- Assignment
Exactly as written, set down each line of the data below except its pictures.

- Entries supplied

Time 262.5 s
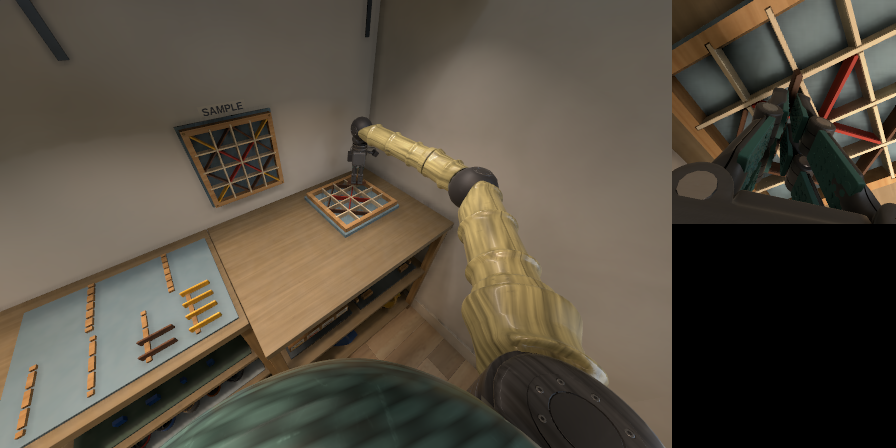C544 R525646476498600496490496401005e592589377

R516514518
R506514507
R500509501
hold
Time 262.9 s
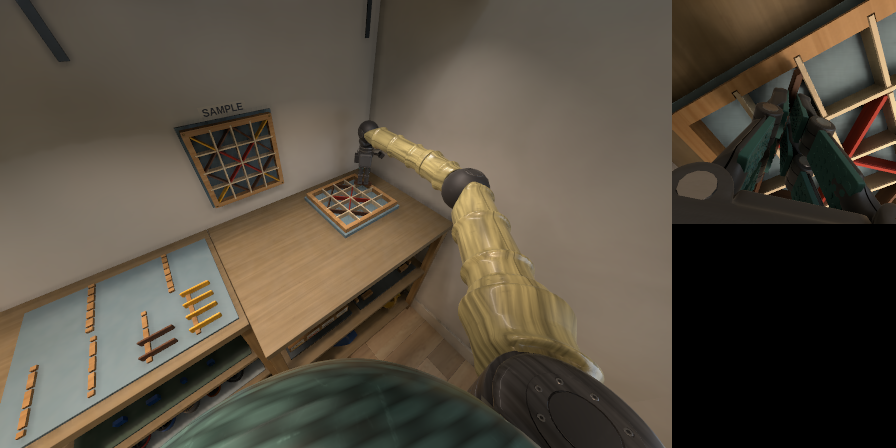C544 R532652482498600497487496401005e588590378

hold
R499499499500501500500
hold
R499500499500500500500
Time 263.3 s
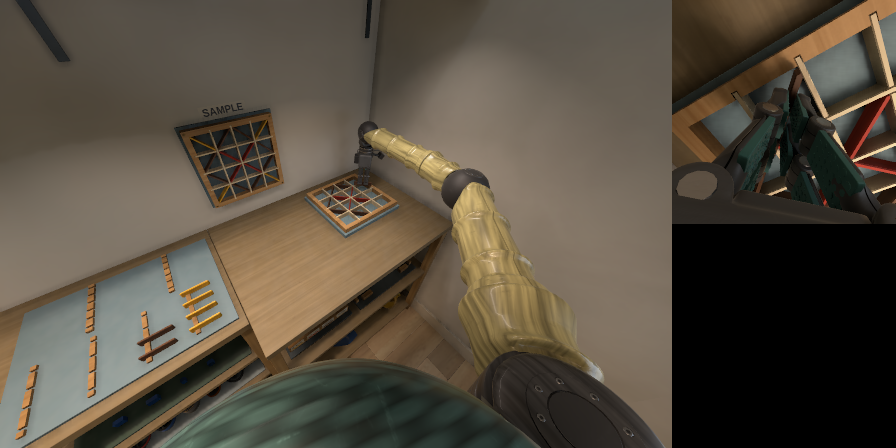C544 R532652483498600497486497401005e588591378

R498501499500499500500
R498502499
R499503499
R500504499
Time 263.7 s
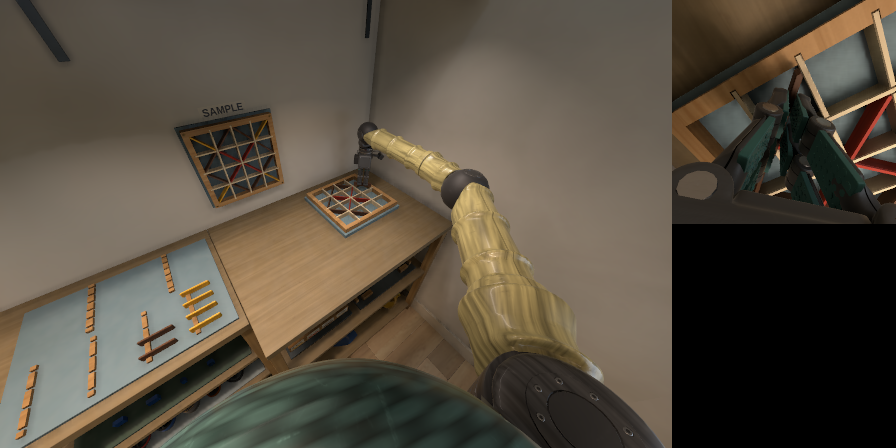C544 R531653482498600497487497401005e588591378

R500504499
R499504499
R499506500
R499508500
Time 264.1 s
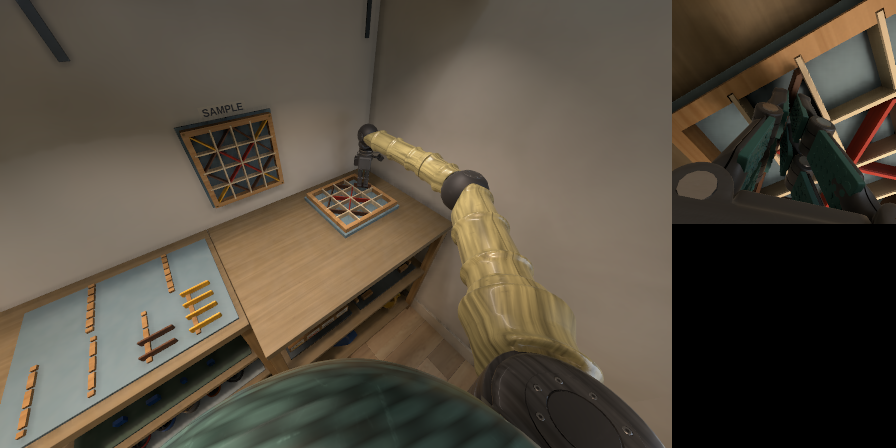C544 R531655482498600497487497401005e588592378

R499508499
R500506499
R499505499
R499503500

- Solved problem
Time 262.5 s
C544 R525646476498600496490496401005e592589377

R516514518
R506514507
R500509501
hold
Time 262.9 s
C544 R532652482498600497487496401005e588590378

hold
R499499499500501500500
hold
R499500499500500500500
Time 263.3 s
C544 R532652483498600497486497401005e588591378

R498501499500499500500
R498502499
R499503499
R500504499
Time 263.7 s
C544 R531653482498600497487497401005e588591378

R500504499
R499504499
R499506500
R499508500
Time 264.1 s
C544 R531655482498600497487497401005e588592378

R499508499
R500506499
R499505499
R499503500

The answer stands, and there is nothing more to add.